In all models, the random intercepts for speakers and listener as well as the random slope for noise, channel, and language by the listener were included in all models to support the maximal random effect structure design [51]. The likelihood ratio test was used to assess the importance of the random slope, which indicated that the slope was not significant in any of the model fittings. Consequently, to maintain model simplicity, the random slope was removed from all models. Tukey’s HSD post hoc tests were subsequently performed for pairwise comparisons [52], and odds ratios were reported as the measure of effect size.
3. Results
The average accuracies for the talker identification task under noise (No Noise vs. Noise), channel (High-quality vs. High-quality [HH]; Landline vs. Landline [LL]; High-quality vs. Landline [HL]), and language conditions (Mandarin [M], Mandarin-reverse [M-reverse], English [E], English-reverse [E-reverse]) across the two sessions (Listening Test vs. Lab-training) are presented in Figs 2 and 3. As shown in Table 3, a raw comparison of the statistical results indicated that noise, poorer signal transmission (i.e., Landline vs. Landline), and channel discrepancies (High-quality vs. Landline) all resulted in reduced talker identification accuracy. Although forward speech yielded significantly superior talker identification performance compared to backward speech, no language familiarity effect was observed (i.e., talker identification accuracies were comparable for Mandarin and English). Additionally, lab-training (i.e., higher speaker familiarity) moderately improved talker identification accuracy. In terms of response times, longer identification times were observed under conditions of poorer signal transmission and channel difference conditions. Following lab-training, response times decreased across all conditions.

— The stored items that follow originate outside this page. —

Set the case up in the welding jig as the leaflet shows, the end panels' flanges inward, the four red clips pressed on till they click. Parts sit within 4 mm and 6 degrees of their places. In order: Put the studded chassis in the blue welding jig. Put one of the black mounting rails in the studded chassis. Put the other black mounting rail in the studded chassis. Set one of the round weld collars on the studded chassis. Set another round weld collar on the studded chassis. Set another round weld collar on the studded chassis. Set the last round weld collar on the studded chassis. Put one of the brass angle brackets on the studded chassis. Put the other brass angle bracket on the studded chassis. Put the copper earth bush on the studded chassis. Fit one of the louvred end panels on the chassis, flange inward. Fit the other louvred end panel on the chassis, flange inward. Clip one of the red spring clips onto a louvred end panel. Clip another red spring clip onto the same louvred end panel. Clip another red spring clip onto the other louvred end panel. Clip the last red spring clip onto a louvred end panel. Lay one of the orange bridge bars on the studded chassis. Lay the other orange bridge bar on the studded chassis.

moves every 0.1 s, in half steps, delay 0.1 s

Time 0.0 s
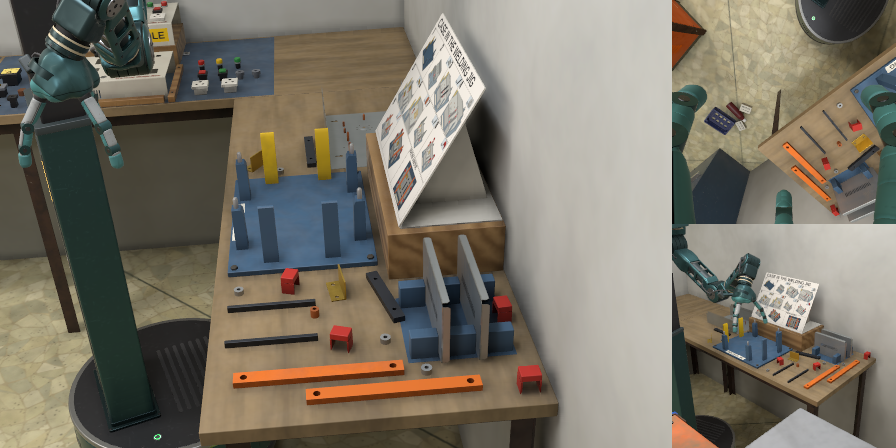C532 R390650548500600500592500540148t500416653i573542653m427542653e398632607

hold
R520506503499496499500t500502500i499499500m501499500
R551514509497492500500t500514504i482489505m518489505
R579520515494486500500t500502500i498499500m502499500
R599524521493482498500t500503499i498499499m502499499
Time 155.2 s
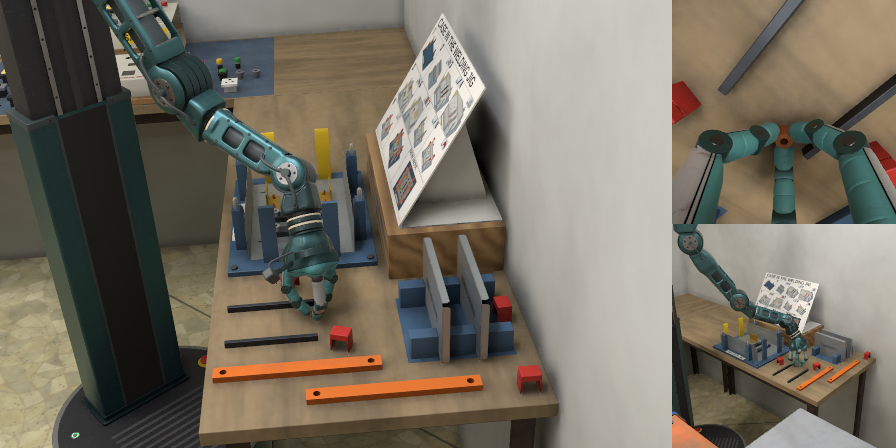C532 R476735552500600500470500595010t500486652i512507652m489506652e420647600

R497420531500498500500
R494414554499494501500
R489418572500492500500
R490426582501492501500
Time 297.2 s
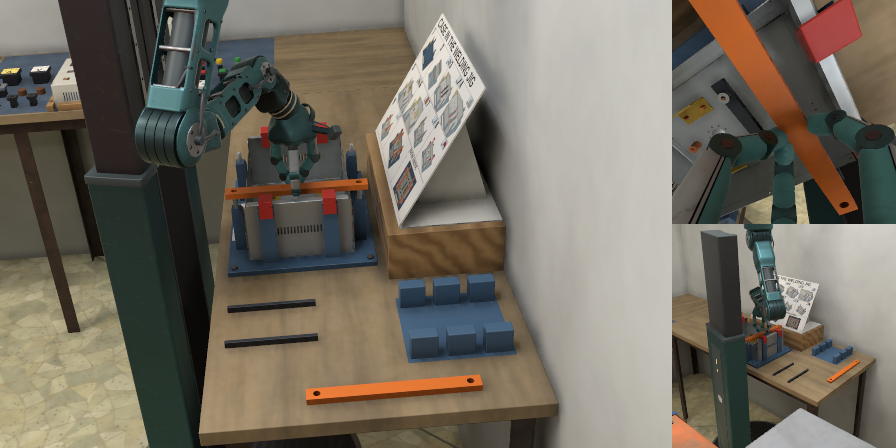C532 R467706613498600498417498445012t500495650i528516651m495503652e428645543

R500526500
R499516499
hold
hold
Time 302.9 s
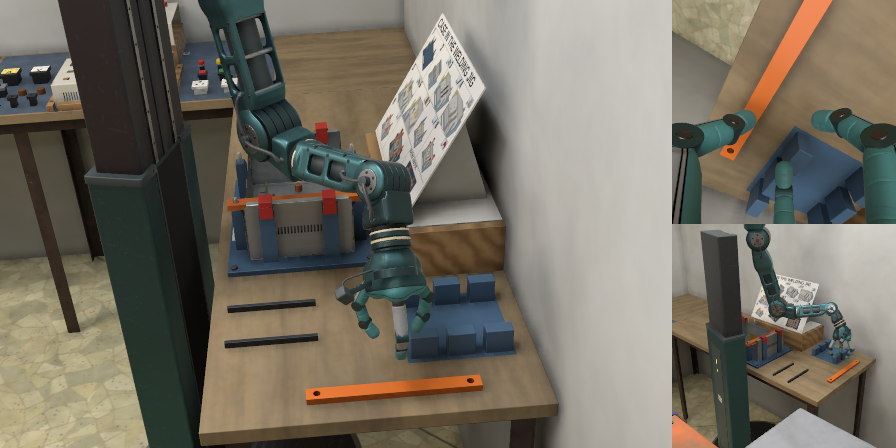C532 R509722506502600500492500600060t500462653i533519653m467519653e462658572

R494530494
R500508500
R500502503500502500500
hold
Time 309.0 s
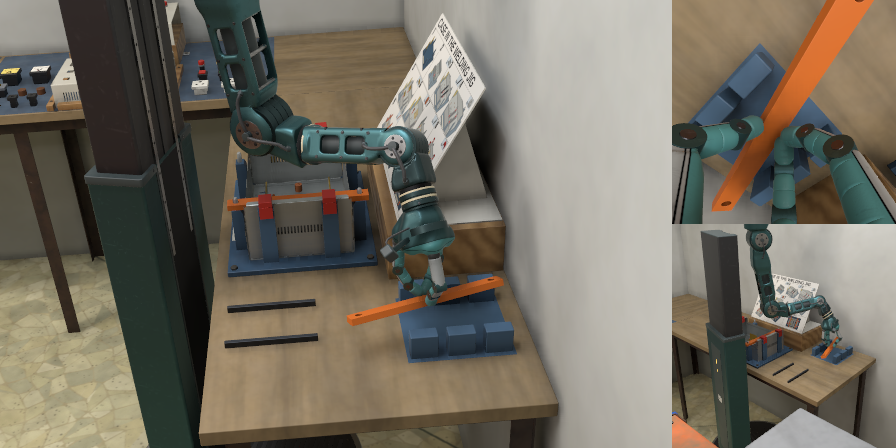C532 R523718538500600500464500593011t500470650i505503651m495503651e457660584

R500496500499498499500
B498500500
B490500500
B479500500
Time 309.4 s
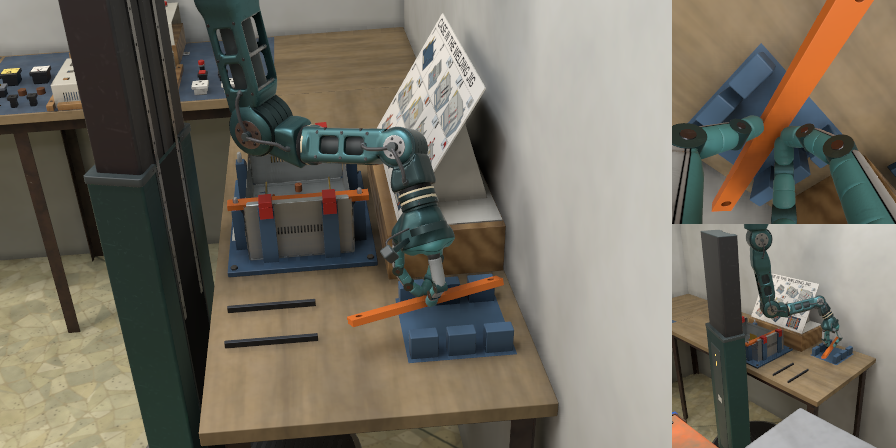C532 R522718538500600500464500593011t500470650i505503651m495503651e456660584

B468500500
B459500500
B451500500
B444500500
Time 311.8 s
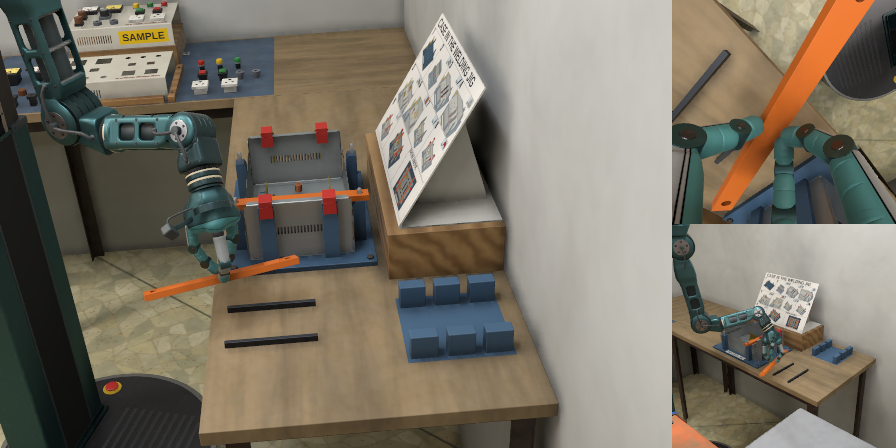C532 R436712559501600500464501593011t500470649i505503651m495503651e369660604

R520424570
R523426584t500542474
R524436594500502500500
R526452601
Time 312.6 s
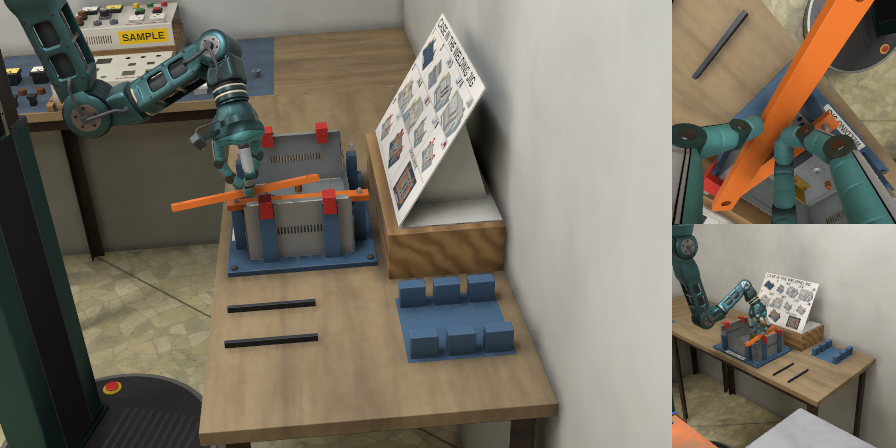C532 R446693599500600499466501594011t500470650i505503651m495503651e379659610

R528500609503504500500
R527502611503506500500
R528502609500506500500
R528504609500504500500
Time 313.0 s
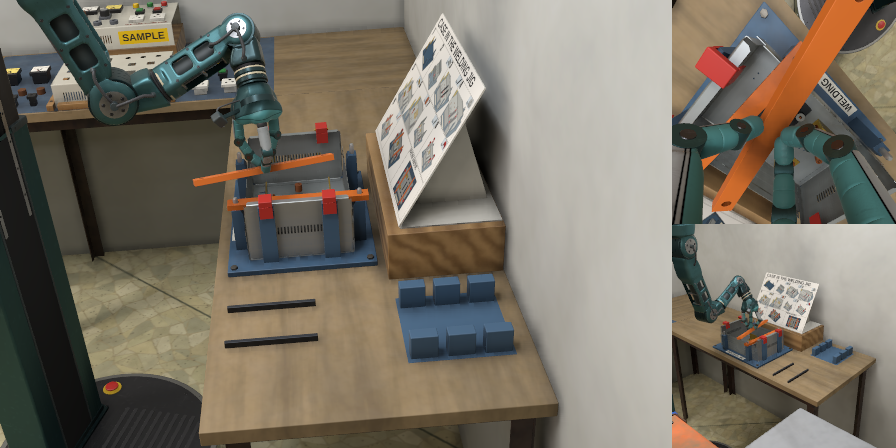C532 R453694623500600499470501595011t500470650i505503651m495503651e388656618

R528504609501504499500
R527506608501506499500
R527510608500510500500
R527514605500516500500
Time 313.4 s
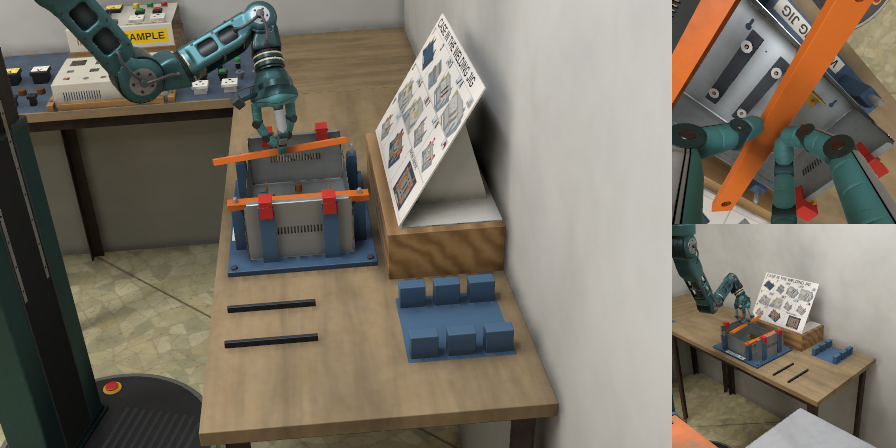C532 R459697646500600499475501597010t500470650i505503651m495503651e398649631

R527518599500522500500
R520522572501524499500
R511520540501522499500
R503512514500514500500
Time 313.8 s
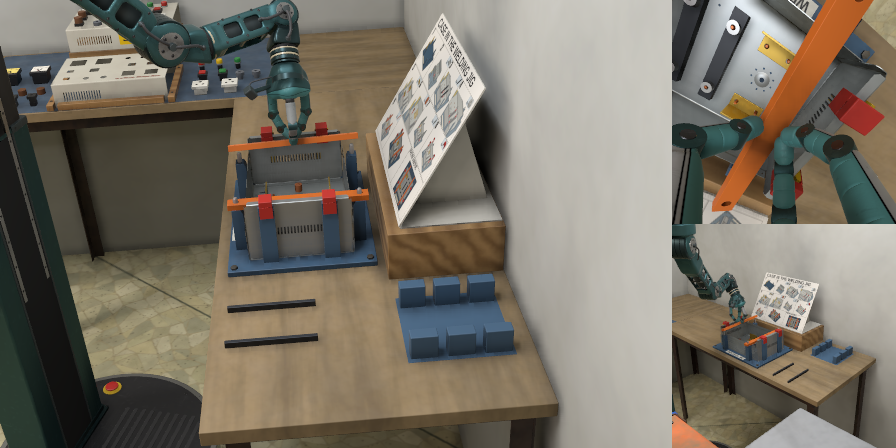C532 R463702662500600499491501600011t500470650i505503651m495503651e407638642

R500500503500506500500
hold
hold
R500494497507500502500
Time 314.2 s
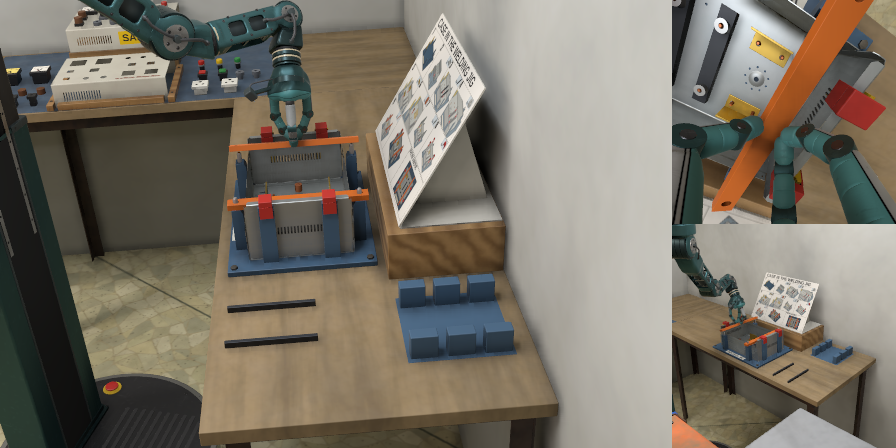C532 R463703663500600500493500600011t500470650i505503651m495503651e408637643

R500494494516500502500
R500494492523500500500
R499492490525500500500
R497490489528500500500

To further illustrate the impact of these adverse auditory conditions on talker identification, two generalized logistic regression models were conducted. These results of the models (as shown in S1 Appendix) revealed significant main effects of “Noise”, “Channel” and “Language”, as well as significant two-way interaction effects of “Noise × Language” and “Channel × Language” (p < 0.05) on talker identification accuracy. In instances where a higher-order interaction effect was significant, the corresponding main effects and lower-order interaction effects were not interpreted.
As shown in S1 Appendix, the results of Tukey-HSD post hoc analysis for the two-way interaction effect of “Noise × Language” demonstrated that, (1) for reversed speech, talker identification accuracies were significantly higher in the no noise condition than in the noise condition, while for forward speech, there was no significant difference in talker identification accuracies between the no noise and noise conditions; (2) forward speech yielded higher identification accuracies than reversed speech under both the no noise and noise conditions. Additionally, significantly lower talker identification accuracy was observed for reversed Mandarin speech under the noise condition compared to reversed English.
The results of the Tukey HSD post hoc analysis examining the two-way interaction effect of “Channel × Language” are presented in S1 Appendix. Overall, talker identification accuracy was highest for the High-quality vs. High-quality condition. In addition, identical channel conditions (i.e., High-quality vs. High-quality and Landline vs. Landline) generally yielded higher accuracy than mismatched channel conditions (i.e., High-quality vs. Landline) across all language conditions, with two exceptions: no significant difference was observed for reversed English between the High-quality vs. High-quality and Landline vs. Landline conditions, and for reversed Mandarin between the High-quality vs. Landline and Landline vs. Landline conditions. Furthermore, the post hoc analyses revealed that, (1) for High-quality vs. High-quality condition, forward speech exhibited significantly higher identification accuracy than reversed speech; (2) for Landline vs. Landline condition, reversed Mandarin speech showed lower accuracy than the other three language conditions; and (3) for High-quality vs. Landline condition, English speech showed higher accuracy than the other three language conditions.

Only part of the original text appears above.